The situation grew more complicated when Bona’s only son, Sigismund Augustus, married for the first time. From that point onward, Wawel had to accommodate no fewer than four separate royal courts: those of King Sigismund the Old, Queen Bona, the young King Sigismund Augustus, and his consort, Queen Elizabeth Habsburg. Since Bona – morbidly possessive of her son – harboured no affection for her daughter-in-law, the arrangement was anything but harmonious. On one occasion, a heated row erupted when Elizabeth’s head chef was supplied with a wheel of parmesan by Bona’s steward. As soon as Bona learned of this, she publicly forbade her daughter-in-law from being served anything from her personal pantry.[7] It seems, then, that Bona indeed imported not only Italian kitchen staff for her private household but also Italian food products – though not necessarily vegetables – but she wasn’t inclined to share them, let alone encourage others to partake in her own stock of Mediterranean provisions.

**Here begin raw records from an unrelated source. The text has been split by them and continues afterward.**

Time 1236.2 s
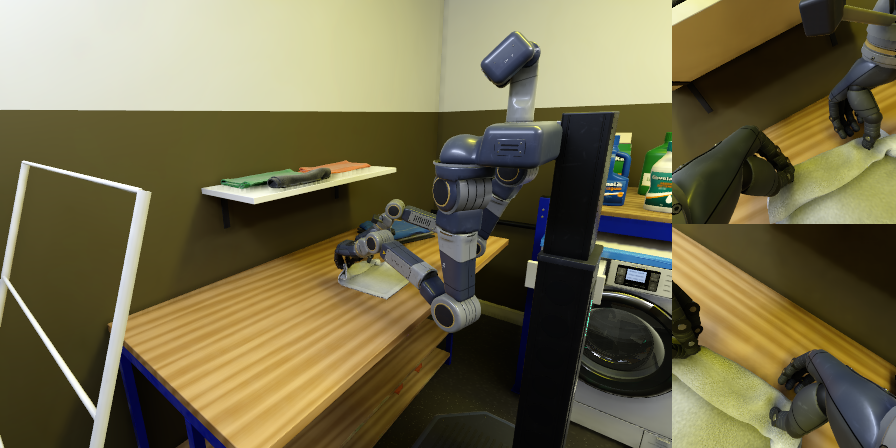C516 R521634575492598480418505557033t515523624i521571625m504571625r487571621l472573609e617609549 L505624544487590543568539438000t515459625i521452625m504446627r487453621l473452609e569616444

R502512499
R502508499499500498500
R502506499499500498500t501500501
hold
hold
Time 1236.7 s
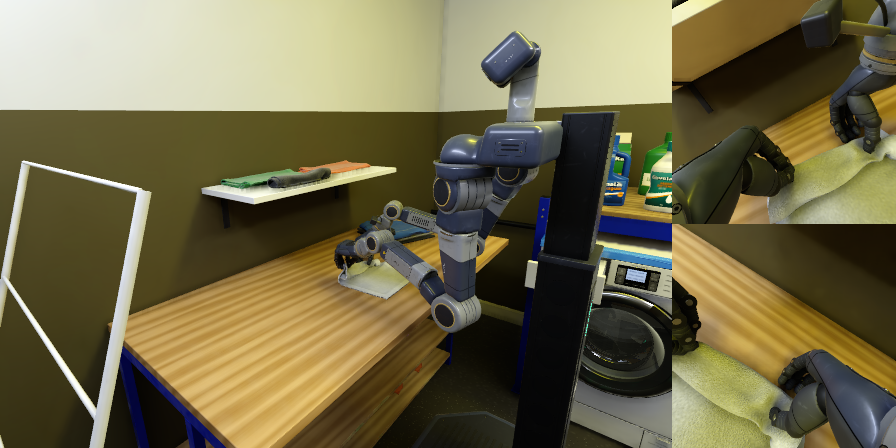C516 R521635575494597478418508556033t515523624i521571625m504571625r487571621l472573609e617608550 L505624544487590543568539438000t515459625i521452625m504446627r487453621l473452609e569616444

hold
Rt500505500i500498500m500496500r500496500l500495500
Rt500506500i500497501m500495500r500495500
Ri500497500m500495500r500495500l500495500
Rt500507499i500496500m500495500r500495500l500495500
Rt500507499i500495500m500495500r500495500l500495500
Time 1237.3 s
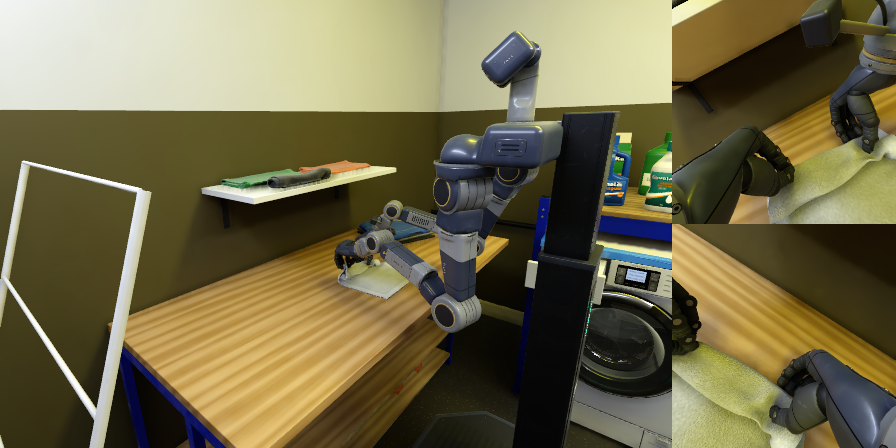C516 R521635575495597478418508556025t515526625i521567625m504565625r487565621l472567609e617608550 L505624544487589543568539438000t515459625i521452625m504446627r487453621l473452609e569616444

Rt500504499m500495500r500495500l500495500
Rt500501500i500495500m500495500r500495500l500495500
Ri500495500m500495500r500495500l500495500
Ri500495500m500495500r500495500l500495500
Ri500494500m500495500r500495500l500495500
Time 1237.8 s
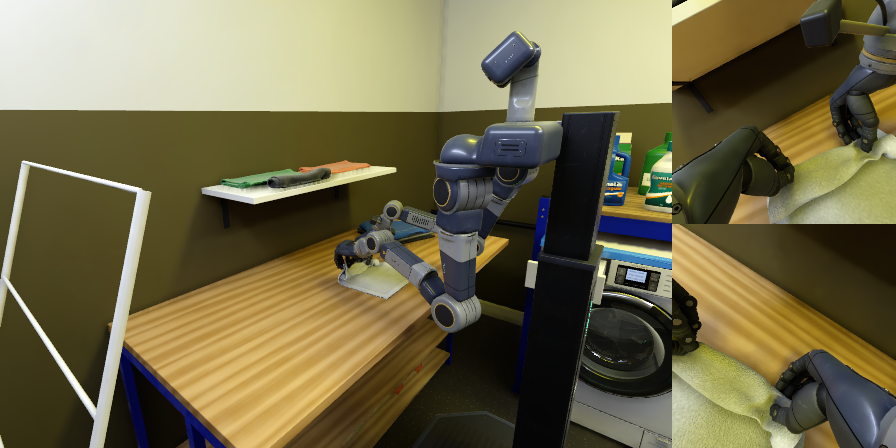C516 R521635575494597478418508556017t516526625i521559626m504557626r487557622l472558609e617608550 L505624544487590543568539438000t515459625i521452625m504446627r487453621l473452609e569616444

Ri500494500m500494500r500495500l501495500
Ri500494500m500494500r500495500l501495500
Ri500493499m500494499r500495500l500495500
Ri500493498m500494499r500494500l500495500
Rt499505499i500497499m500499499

But if it wasn’t Bona who introduced vegetables to Poland, then where did all those cultivated plants with unmistakably Italian-sounding names come to the banks of the Vistula from? And did Poles eat any veggies at all before the arrival of these southern imports?

Of course, it’s not as if vegetables were entirely absent from medieval Polish diets. On the contrary, a wide variety were consumed, though many of them were later forgotten or displaced by new crops from the south of Europe. In earlier times, Polish people commonly ate the roots of such native plants as parsnip (Pastinaca sativa, now largely replaced by the parsley root), skirret (Sium sisarum) and wild carrot (Daucus carota, smaller and paler than the carrot we know today), as well as the aerial parts of alexanders (Smyrnium olustratum), hogweed (Heracleum sphondylium), goosefoot (Chenopodium album), orache (Atriplex hortensis), nipplewort (Lapsana communis), and the seeds of a marsh herb known as mannagrass (Glyceria fluitans, unrelated to the biblical manna).[8][9] All these plants still grow in the wild and are occasionally foraged by survivalists and ethnobotany enthusiasts. But on most Polish tables, they’ve long since been swapped out for vegetables originating in the Mediterranean climate.

When exactly this swap took place isn’t entirely clear. It was certainly a gradual process and not all of the new vegetables appeared in Poland at the same time. One way to search for some clues could be to take a look at linguistic data: when did Italian-derived names for individual vegetables first show up in Polish-language written sources?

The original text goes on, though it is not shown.